Chaque saison est construite selon le même modèle. C’est de cette formule que va naître la capacité de la série à maintenir une même tension au fil des ans, à ne jamais dévier de sa ligne. Une première partie de saison est consacrée au nouveau statu quo opéré l’année précédente auquel s’ajoute un flash-forward. Présenté de façon morcelée, il ajoute un esprit un peu ludique (jeu de piste) dans un ensemble anxiogène (il est systématiquement question d’une mort tragique). Au milieu de la saison, les temporalités se rejoignent et la seconde partie va mesurer les retombées.
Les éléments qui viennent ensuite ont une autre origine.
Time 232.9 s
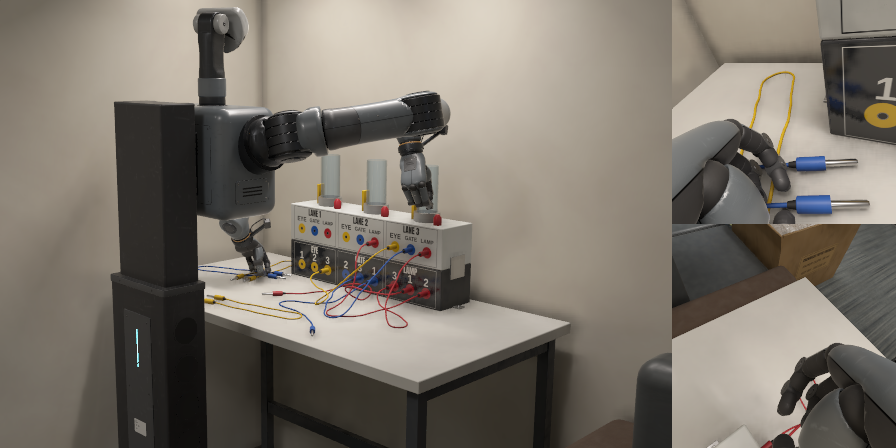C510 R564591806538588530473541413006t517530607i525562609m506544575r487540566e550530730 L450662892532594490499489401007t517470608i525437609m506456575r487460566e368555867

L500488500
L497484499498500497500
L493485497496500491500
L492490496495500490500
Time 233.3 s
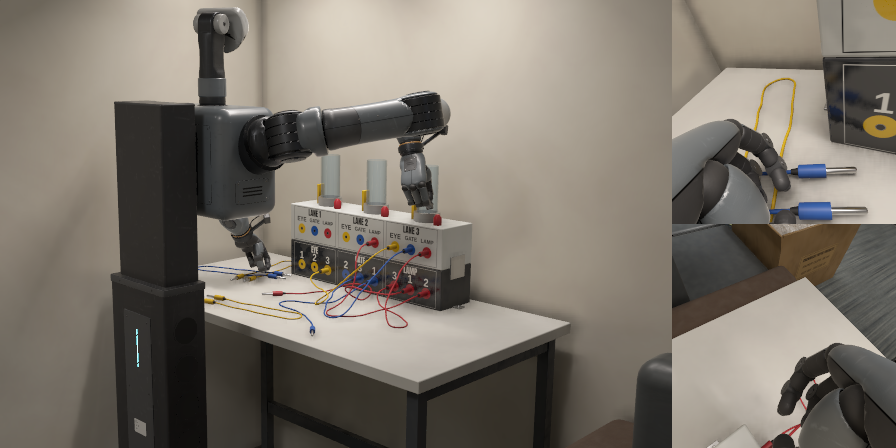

Les auteurs ont compris que le mystère était un comburant indispensable à son existence (principe élémentaire des soaps) mais ils ont l’intelligence de privilégier le renouvellement à l’étirement.
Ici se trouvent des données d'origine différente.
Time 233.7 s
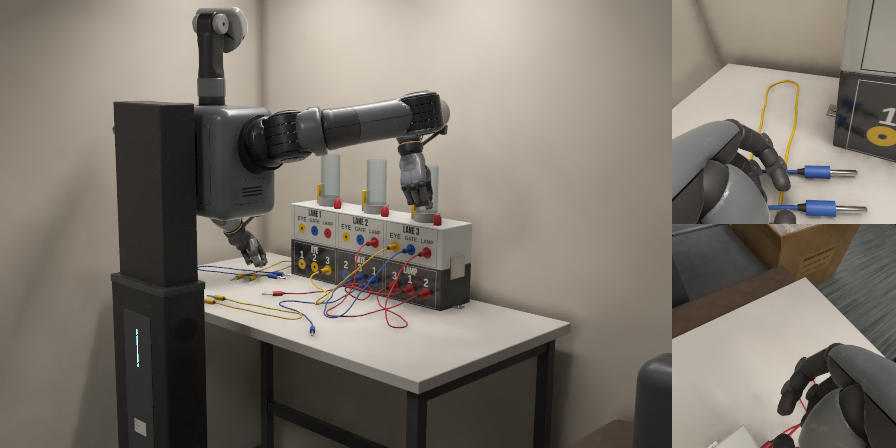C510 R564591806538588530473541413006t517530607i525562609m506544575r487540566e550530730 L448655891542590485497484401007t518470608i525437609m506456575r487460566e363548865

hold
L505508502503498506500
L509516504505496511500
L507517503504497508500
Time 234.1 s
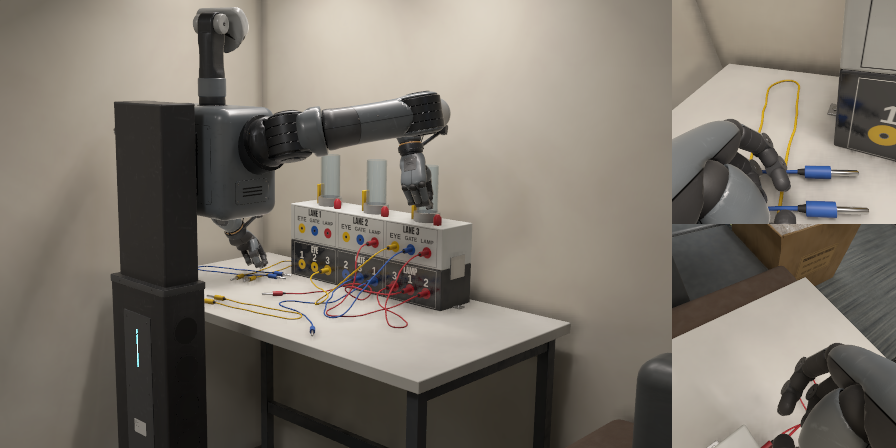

Ainsi, la série parvient à se maintenir en vie parce que sa formule joue sur les notions de récurrence et de répétition. D’un côté, ses intrigues sont exagérément complexes, de l’autre, la forme est familière. Au milieu, c’est l’hécatombe. Nowalk a bien saisi l’air du temps, qui consiste à penser que la mort d’un personnage est le meilleur moyen de continuer à faire vivre une série. Game of Thrones n’a pas le monopole des morts nombreuses et spectaculaires. Depuis 4 ans, 12 personnages réguliers, dont un majeur ont péri sous la plume des auteurs. Personne ne semble à l’abri.
Une série de personnages
Peter Nowalk a trouvé l’équilibre entre une mécanique sophistiquée et le développement des personnages. A ses début, la série souffrait de son côté high concept, reposant essentiellement sur les artifices de sa narration (les multiples et trop nombreux flash-forwards, corrigés depuis). Dommage collatéral : les personnages étaient réduits à l’état d’instruments au service du récit. Au fil des saisons, ils ont gagné de l’épaisseur. Ils sont surtout devenus plus moteurs dans l’histoire. Réunis par la culpabilité, une alchimie a fini par naître mais une alchimie viciée et toxique.
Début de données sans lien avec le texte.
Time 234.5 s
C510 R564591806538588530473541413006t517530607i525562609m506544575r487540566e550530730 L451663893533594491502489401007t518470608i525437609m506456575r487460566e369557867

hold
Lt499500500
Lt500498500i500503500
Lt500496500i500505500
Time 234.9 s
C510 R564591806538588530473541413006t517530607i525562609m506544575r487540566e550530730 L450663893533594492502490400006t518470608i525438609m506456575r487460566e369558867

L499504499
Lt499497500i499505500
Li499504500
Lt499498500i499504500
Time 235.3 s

Ce sont eux qui nourrissent la suite depuis. La progression s’est fait par un traitement empirique : créer un choc (un meurtre), mesurer l’impact (comment les culpabilités s’expriment) et observer les conséquences (comment ils s’en sortent). Murder est l’histoire d’une contamination progressive et concentrique. Comment la mort de Sam Keating a fini par déclencher toute une série d’événements. S’il est le point de départ de la série, les ramifications remontent beaucoup plus loin : le passé d’Annalise, celui de Wes, les relations qui unissaient Franck, Sam, Annalise et Bonnie…
Peter Nowalk mesure la résilience de ses personnages en les plaçant devant des épreuves (un meurtre, un procureur, une menace, une mort,...), applique des torsions à leurs relations (dissensions, romances), tout en faisant planer un danger permanent (la promesse d’une mort par saison). Une menace qui ne peut que fonctionner si un attachement est né. Placer une épée de Damoclès au-dessus d’un personnage quand il n’est qu’un pantin dirigé par l’intrigue ne possède aucun enjeu émotionnel. Répéter la situation une fois qu’ils ont pris suffisamment d’épaisseur et la corde sensible vibre à chaque nouvelle saison.
La réussite d’un soap peut se mesurer à sa capacité à surprendre et à déclencher des passions. Murder remplit le contrat avec assurance et une énergie folle. Après quatre saisons, elle ne présente aucun signe de fatigue.